Something suddenly calls to us, moves us from without, and becomes important to us for its own sake. The person or thing from whom or from which we experience such a call appears to us to be not just of instrumental value, but intrinsically important. We know we have been affected in this way when, say, our sorrowful countenance abruptly becomes radiant, or when we suddenly find that we have tears in our eyes. Such signs indicate that the shell of reification behind which we usually operate in a world oriented toward escalation, optimization, calculation, and domination has, for a moment, been punctured and we have left the mode of aggression.
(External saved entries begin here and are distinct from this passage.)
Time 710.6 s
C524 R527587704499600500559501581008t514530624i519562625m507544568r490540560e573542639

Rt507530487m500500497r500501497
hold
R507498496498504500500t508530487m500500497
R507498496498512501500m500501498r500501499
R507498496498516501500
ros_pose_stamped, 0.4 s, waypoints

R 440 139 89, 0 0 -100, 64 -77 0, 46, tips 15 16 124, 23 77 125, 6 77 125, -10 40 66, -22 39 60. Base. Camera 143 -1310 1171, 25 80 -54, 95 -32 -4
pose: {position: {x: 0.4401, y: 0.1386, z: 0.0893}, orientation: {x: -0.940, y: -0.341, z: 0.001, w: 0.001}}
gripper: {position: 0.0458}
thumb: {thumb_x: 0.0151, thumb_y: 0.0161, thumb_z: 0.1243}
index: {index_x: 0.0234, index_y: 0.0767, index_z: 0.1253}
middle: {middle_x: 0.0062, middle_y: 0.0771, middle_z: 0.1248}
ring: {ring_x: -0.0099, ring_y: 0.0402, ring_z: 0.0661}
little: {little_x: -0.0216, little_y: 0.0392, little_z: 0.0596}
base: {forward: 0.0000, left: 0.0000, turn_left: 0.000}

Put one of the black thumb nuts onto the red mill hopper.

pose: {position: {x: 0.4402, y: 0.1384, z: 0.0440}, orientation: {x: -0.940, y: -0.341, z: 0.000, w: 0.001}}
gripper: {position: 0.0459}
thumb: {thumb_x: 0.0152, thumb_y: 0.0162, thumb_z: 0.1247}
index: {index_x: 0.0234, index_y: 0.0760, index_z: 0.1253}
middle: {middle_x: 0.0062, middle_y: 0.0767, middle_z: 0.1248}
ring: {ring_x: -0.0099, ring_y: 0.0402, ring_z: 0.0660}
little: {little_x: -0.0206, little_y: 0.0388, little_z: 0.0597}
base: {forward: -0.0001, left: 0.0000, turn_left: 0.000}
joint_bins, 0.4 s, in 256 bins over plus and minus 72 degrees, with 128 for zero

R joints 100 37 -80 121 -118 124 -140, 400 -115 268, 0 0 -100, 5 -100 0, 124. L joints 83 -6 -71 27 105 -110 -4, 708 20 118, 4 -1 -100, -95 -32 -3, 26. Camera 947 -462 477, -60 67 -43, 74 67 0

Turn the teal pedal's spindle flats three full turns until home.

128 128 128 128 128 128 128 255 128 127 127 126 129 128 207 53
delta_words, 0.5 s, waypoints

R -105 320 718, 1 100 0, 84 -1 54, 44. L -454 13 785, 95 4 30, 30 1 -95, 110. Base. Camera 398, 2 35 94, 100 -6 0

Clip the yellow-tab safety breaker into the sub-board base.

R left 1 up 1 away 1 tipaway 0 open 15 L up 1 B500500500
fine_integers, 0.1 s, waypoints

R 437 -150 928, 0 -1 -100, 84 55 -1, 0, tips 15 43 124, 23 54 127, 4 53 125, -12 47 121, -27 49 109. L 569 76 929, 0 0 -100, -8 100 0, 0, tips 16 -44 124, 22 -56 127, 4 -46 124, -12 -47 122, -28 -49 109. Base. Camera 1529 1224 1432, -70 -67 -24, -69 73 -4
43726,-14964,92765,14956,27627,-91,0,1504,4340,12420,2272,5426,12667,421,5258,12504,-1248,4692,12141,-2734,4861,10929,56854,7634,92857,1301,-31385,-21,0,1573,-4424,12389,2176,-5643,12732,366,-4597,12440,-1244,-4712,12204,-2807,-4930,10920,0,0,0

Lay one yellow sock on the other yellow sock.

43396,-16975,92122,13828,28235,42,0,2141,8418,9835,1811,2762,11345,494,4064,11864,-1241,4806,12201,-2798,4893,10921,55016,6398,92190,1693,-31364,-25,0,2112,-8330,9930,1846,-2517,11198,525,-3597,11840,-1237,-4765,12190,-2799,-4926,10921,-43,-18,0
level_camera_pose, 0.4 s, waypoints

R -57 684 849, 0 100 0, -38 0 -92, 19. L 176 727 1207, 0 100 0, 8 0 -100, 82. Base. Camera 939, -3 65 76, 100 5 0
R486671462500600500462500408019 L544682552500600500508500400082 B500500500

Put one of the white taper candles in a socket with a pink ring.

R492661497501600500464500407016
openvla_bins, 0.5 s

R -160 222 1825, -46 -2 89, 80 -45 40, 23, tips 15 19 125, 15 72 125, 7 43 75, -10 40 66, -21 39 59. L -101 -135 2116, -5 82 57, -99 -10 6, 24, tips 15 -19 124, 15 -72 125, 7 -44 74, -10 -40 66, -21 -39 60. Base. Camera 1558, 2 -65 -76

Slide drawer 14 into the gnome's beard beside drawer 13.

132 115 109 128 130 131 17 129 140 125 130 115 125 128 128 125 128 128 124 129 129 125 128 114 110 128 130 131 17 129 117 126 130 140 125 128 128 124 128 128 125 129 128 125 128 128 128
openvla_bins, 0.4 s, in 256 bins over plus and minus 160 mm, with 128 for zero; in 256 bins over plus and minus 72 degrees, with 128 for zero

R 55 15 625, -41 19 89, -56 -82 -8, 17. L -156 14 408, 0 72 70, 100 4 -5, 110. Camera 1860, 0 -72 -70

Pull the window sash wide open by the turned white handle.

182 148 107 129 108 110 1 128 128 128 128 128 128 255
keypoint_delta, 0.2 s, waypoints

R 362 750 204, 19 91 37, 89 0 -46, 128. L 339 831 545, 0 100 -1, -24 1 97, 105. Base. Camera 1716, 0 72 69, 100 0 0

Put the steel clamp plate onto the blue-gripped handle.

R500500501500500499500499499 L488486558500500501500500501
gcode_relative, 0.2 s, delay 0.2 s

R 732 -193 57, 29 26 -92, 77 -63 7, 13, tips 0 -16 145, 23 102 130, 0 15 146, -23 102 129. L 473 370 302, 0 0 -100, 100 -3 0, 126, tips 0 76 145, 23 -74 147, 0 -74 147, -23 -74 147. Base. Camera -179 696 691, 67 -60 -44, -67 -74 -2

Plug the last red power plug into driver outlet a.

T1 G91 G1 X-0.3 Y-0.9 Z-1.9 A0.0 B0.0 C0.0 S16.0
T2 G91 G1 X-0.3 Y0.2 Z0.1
At such moments, we escape our usual background state of alienation through “a kind of double movement between subject and world.” We develop an intrinsic interest in some part of the world and, reciprocally, we feel ourselves somehow “addressed” by it. Uncontrollability by itself – mere contingency -- is not enough to create resonance. It occurs when something uncontrollable speaks to us, and we respond.
Time
Pual Sherz did a Ph. D in bio-chemistry at Harvard, then another doctorate in theology at Notre Dame. He is one of the rare thinkers able to speak in a scientific register who is also informed by the rich human tradition of puzzling through the deepest matters of existence. His 2022 book Tomorrow’s Troubles is a meditation on anxiety, risk, and our attitude to the future. He writes about an epochal move that the Western mind made, one fruit of which is our compulsion to control the world.
At some point, we began to use spatial metaphors when we think about time. In risk analysis, the future is envisioned as a decision space, with branching nodes at each point of action and consequence. Time is thus spatialized and multiplied: there are multiple possible futures, and our task is to trace an optimal path through these possibilities. This is not just an activity of decision-theorists gaming out war scenarios, or actuaries tabulating risks. It reflects an understanding of time that shows up in many areas of philosophy and popular culture, and is codified in institutions. The problem is that it doesn’t correspond to the way we actually experience time. But it does feed back into our experience of time and infect it, as it were. It does so in such a way as to exaggerate the role of our own will, and make it seem imperative to control the future. Resonance recedes, anxiety increases.